When the goblins approached the light, a dance of sound and shadows began. Thremp saw it had not been a singular glow but a collection of dozens that hung about the river’s surface. They began to zip through the air with a whistle, one by one. A loud pop and a pained silhouette of small stature cast into the night as each small glow struck. More moving shadows and the sound of clambering metal as Thremp skulked even closer.
A quick moving figure atop what was perhaps a boulder that had been rolled into the water. Spinning and hurling these little pin-pricks of gentle glow, they caused whipcrack explosions on their targets. This figure defended the rock they stood on best they could, but despite several now-burning victims of the magic flames they cast into the night, more pulled past and began clambering. Where some might see the play of nightmares, Thremp saw both opportunity and interruption. The Whispy Stingers would fly quickly and truly, and this goblin threat now distracted would be quick work.
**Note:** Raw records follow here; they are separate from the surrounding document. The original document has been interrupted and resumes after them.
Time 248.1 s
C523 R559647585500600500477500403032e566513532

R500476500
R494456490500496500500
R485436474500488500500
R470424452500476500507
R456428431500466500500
Closing in on his first mark, hidden from the dance of shadows in the night, Thremp knew there would be none left to flee or follow. There would have to be more hunts yet.
The rhythm of a practiced hand sewing fast thread followed, and soon it was but Thremp and the rock dweller who remained. It was those little seed pods from the forest further inland, Thremp now noticed. But he had never seen them display any such radiant properties in the past. Some still remained about the rocks glowing with violent promise, lighting pale glares across the spilled blood.
Then the boulder opened its mouth, and started shoveling corpses into itself.